The amount of insulation you need depends on the climate, type of heating (gas, oil, electricity) you use, and the section of the house that you plan to insulate. The attic is the first area to consider because it is accessible and therefore less expensive to insulate.
A computer program is available to help you calculate the amount of insulation appropriate for your house. The program is called the ZIP-Code because it includes weather and cost information for local regions defined by the first three digits of each postal service zip code. The program also allows you to define your own local costs and certain facts about your house to improve the accuracy of the recommendations. If you don't want to use this computer program (or other computer programs that exist), or just want to make a quick estimate, you can follow the steps outlined here.
Tables 1 and 2 will help you to identify the type of insulation and its R-value as presently installed. Determine the kind of insulation you have from Table 1, and circle it on Table 2. Then, multiply the thickness of your insulation by the "R-value per inch". This will give you thetotal R-value of your existing insulation.
The next step is to compare the R-value of your insulation with the recommended R-values for your house and your type of space heating. Using these recommended R-values, subtract the R-value of the insulation already in your home. The result will be the R-value you should add.
You can use the information on Table 2 to estimate the thickness required from different materials to achieve this added R-value. This approximate thickness may help you choose your insulation material, especially if you are working within a confined space. However, when purchasing or installing new insulation, always consult the product label for accurate thickness information. Many special products have been developed to give higher R-values in a smaller thickness. On the other hand, some materials require a greater initial thickness to offset eventual settling or to assure that you get the rated R-value under a range of temperature conditions.
When you stack new insulation on top of existing attic insulation, the existing insulation is compressed a small amount. This will slightly decrease the total R-value of the insulation. This effect is most important if the new insulation is more dense than the old insulation. You can compensate for this stacking effect and achieve the desired total R-value by adding about one extra inch of insulation if the old insulation is fiber glass, or about ½ inch if the old insulation is rock wool or cellulose.

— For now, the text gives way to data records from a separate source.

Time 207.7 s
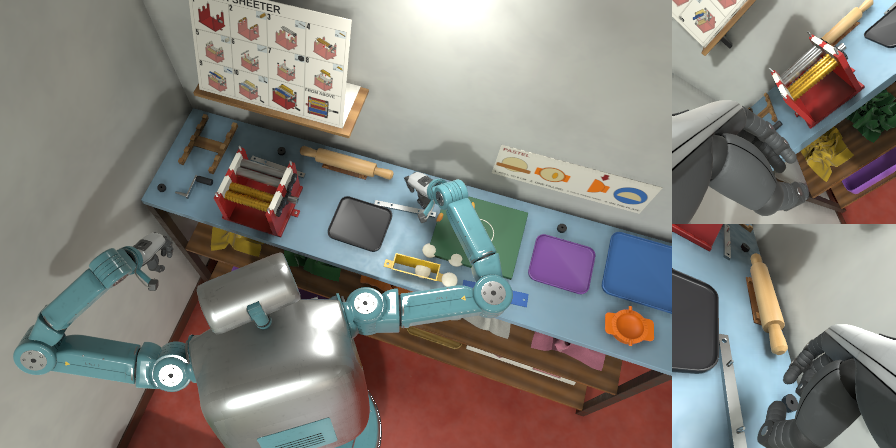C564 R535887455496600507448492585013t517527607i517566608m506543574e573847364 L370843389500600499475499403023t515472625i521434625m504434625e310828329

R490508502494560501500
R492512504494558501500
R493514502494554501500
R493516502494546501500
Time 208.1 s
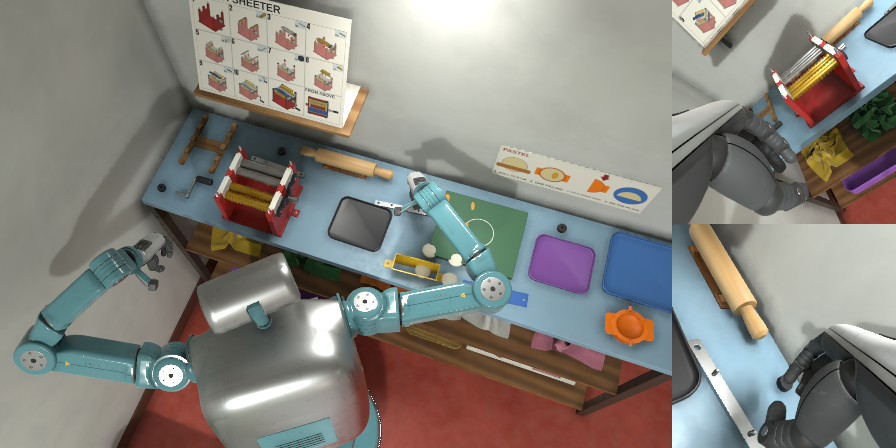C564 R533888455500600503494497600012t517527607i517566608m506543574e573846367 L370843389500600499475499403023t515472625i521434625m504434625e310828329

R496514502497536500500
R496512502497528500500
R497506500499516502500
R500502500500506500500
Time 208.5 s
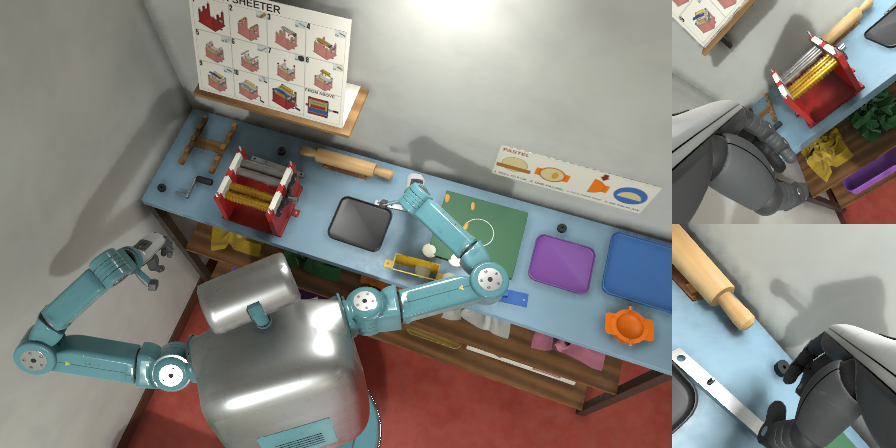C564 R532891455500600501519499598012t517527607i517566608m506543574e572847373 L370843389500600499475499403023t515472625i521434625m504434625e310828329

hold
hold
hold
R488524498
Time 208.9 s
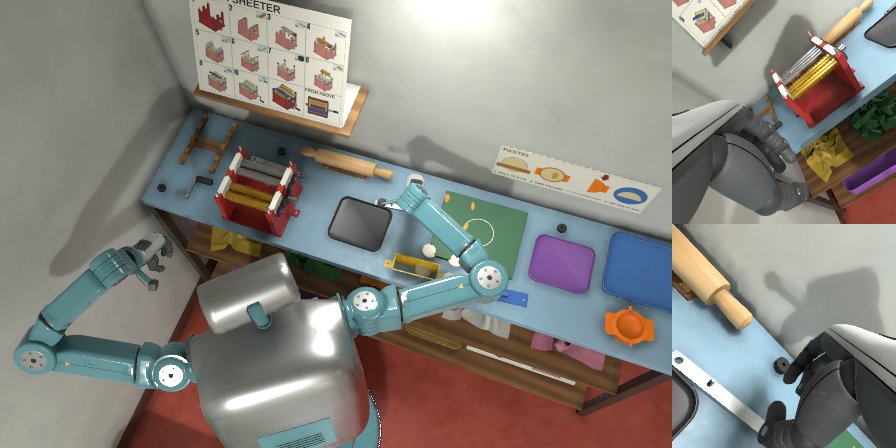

For example, consider an existing house in St. Paul, Minnesota (zip code 55103) with a gas furnace. The recommended R-value for attic floor insulation for this house is R-38. If the existing attic floor insulation has an R-11 insulation value, then an additional R-27 would be needed to bring the attic floor insulation up to the level recommended for that house. The homeowner could then check Table 1 to find several choices. Remember to buy the new insulation based on this R-value, and to check the product label to determine the proper thickness of the new insulation. Choosing a slightly higher level of insulation, such as R-30, would serve to offset the stacking effect discussed above.